I'm trying to get links from a page with LinkExtractor on a page with infinite scroll. Doing this with
rules = (
Rule(LinkExtractor(allow=".*?(\/nl\/agenda\/).*"), callback='parse_item', follow=True),
)
works. However, this gets called without JavaScript, thus the images are not loading within the page (and their url, which I need).
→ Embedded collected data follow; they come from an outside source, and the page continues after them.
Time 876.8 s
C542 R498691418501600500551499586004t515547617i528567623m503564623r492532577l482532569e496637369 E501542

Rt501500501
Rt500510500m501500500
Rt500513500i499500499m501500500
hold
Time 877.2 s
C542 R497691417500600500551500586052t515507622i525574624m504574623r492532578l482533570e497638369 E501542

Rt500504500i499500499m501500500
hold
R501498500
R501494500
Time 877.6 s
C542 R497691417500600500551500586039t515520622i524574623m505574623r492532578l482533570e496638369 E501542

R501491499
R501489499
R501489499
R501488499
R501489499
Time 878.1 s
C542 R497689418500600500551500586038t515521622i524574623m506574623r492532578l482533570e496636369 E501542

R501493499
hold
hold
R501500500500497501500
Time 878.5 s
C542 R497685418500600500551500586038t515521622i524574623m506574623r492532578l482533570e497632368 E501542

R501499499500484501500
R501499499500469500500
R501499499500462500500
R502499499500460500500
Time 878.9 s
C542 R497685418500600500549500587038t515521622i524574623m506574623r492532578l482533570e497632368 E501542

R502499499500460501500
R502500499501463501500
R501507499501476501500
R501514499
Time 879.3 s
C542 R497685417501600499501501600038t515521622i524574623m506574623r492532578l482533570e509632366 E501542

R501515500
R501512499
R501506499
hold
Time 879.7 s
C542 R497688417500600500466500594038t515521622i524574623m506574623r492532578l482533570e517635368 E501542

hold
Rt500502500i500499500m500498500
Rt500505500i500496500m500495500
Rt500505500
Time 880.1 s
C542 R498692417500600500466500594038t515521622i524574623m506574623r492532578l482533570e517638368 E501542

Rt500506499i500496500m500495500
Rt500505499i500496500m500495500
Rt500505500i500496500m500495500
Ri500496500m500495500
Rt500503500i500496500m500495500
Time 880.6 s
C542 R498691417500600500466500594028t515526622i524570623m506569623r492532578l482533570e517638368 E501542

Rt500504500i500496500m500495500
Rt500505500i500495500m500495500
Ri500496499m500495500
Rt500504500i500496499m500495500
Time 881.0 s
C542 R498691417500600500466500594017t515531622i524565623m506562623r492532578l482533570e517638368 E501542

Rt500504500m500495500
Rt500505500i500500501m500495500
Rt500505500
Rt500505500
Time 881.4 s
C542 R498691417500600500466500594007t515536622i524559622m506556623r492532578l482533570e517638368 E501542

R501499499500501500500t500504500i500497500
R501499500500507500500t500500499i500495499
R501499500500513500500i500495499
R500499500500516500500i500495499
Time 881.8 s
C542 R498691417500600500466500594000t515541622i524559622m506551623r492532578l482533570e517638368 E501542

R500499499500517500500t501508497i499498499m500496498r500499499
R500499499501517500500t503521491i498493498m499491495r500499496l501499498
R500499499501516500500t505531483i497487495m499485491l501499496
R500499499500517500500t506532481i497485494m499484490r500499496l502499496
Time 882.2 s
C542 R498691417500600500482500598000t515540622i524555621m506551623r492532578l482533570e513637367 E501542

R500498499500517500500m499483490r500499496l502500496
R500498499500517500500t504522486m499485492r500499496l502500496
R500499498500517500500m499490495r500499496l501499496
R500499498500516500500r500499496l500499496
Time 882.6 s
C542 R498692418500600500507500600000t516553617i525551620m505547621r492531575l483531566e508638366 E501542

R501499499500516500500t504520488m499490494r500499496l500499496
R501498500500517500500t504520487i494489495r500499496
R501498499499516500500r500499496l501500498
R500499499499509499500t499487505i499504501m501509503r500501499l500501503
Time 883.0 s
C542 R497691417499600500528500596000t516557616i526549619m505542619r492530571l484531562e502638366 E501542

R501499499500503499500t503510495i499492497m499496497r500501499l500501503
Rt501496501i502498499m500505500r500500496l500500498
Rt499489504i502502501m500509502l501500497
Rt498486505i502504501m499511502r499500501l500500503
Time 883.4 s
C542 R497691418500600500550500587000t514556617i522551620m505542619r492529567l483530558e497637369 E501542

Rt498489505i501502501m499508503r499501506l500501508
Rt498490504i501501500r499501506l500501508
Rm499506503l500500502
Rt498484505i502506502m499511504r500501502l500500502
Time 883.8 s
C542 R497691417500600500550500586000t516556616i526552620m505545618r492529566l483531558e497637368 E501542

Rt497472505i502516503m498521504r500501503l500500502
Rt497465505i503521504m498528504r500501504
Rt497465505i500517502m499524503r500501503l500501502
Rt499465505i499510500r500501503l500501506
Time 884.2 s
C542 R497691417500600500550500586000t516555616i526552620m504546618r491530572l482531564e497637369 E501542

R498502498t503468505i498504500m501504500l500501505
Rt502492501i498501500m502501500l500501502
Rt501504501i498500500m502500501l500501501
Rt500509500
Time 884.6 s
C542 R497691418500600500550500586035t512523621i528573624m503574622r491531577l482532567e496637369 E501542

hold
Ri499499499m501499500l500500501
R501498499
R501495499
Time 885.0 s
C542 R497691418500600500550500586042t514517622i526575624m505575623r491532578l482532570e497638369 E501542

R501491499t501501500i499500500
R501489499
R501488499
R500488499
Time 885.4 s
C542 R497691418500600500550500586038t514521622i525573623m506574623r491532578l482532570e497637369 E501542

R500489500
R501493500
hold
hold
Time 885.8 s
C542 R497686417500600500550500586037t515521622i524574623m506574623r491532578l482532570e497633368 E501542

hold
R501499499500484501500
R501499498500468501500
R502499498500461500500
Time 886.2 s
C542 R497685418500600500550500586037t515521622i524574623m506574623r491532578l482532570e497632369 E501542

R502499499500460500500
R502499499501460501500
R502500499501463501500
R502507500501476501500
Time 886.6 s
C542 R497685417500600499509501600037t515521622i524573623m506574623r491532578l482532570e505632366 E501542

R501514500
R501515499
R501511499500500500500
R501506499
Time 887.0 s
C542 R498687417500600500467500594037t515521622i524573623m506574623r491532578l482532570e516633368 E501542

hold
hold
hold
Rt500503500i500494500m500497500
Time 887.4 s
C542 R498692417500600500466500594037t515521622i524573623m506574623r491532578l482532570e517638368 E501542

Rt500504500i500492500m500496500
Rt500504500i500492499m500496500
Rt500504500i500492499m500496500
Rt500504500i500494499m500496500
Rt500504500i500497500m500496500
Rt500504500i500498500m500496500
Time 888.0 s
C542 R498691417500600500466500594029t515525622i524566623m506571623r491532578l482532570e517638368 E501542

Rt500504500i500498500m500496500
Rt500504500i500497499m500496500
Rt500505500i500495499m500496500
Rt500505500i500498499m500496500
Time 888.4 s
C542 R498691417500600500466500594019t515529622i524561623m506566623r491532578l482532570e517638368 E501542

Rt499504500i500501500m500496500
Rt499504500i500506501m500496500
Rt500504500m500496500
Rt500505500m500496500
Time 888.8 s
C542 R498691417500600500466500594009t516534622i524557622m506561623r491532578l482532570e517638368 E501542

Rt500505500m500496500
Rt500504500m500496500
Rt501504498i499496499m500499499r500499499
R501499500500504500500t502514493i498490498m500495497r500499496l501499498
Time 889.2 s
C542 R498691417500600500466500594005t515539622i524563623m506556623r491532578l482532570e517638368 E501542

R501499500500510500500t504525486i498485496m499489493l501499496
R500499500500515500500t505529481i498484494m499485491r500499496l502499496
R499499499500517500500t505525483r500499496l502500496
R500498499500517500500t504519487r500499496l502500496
When changing the LinkExtractor to;
rules = (
Rule(LinkExtractor(allow=".*?(\/nl\/agenda\/).*"), callback='parse_item', follow=True, process_links='process_links'),
)
with;
def process_links(self, links):
for link in links:
link.url = "http://localhost:8050/render.html?" + urlencode({ 'url' : link.url })
return links
It only goes to the urls it loads when loading up the page (but it needs to get ALL the links which you can get with scrolling). For some reason it also loads some weird localhost URLs like so;
http://localhost:8050/render.html?url=http%3A%2F%2Flocalhost%3A8050%2Fnl%2Fagenda%2xxxxxx
Which I have no clue why it does that.
Is there a way to execute JavaScript when using the LinkExtractor
and Splash, so I can scroll and get all the links before the LinkExtractor
gets the links? Only executing JavaScript when following up links from the LinkExtractor
would also be enough, but I wouldn't know where to begin to do that.